Firstly, the spatial transformation from individual space to Paxinos space was calculated by registering the MEMRI image to the stereotaxic template. This registration could be performed either by affine/nonlinear transformations based on the MEMRI template image (Figure 1-Step 1a) (Ashburner and Friston, 1999; Zhilkin and Alexander, 2004), or by DARTEL (diffeomorphic anatomical registration through exponentiated lie) algorithm (Mak et al., 2011) based on the tissue probability maps (TPM) (Figure 1-Step 1b). A transformation matrix was obtained via template way, named Matrixsn, while a deformation field was obtained via TPM way, named Deformy. The inverse transformation of Matrixsn or Deformy was then calculated to obtain the spatial transformation from Paxinos space to individual space (Ashburner et al., 2000), and saved as InvMatrixsn or InvDeformy.

On the other hand, the atlas images in Paxinos space were preprocessed prior to registering with an individual image (Figure 1-Step 2). To avoid the influences between adjacent regions, all the ROIs defined in the atlas image were separated and resaved as single-ROI mask images. In another word, each ROI was resaved as a 3D binary image, and the image intensity of voxels inside the ROI was assigned 1 and outside was 0.

Finally, transforming the atlas images into individual space to create the parcellation of individual image (Figure 1-Step 3). In detail, all the separated ROI mask images were registered with individual image via the InvMatrixsn/InvDeformy using the 4th B-spline interpolation algorithm. Then, the ROI contour of each registered mask image was identified, and further refined by image erosion and dilation using a disc operator with one voxel radius. Next, each refined ROI was given a unique integer as an index. At last, all the reassigned ROIs were combined together to generate the final individual parcellation image.

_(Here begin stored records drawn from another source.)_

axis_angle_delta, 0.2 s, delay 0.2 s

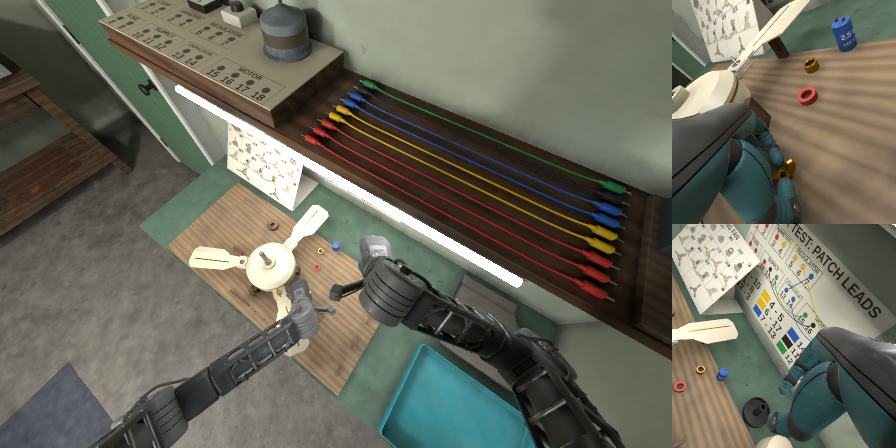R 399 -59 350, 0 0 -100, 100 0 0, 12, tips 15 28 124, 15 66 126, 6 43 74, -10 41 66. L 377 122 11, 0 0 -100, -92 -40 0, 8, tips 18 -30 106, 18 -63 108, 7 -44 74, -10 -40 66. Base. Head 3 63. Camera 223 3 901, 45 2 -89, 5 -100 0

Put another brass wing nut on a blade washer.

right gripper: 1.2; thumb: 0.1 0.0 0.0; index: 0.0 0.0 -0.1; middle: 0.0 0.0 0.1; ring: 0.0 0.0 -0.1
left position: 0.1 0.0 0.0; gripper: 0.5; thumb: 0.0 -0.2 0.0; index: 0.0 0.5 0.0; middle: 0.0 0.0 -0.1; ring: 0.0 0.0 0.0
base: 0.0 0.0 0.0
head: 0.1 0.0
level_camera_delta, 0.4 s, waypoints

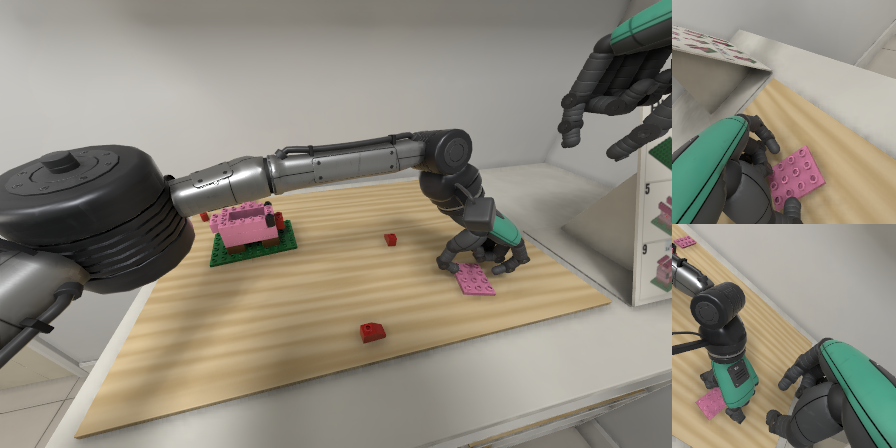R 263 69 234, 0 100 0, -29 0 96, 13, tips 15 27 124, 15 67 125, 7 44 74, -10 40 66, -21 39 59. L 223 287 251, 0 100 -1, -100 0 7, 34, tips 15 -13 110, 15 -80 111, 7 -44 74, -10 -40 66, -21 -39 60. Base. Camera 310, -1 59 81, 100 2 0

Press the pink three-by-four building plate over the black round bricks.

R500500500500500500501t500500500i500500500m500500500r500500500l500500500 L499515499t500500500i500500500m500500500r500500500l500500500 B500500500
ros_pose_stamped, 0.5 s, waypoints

Animals and MRI data acquisition for evaluation

Five healthy adult Sprague–Dawley (SD) rats (male, 5; age, 10–11 week old; weight, 250–300 g) and ten modal rats with smell damage (male, 10; age, 10–11 week old; and weight, 250–300 g) were used for method evaluation.

During MRI scan, all rats were anesthetized using inhaled isoflurane/O2 (3% for induction and 1.5–2% for maintenance), and prostrated on a custom-made holder to minimize head motion while respiration was monitored at a rate of 50 breaths per min. For MEMRI study, all these rats were injected with manganese chloride (MnCl2·4H2O, Bio Basic Inc., Canada) dissolved in bicine [di(hydroxyethyl)glycine, Sigma-Ulrich, UK] buffer pH 7.4 in doses of 13.95 mg/kg for continuous 7 days (Tang et al., 2016).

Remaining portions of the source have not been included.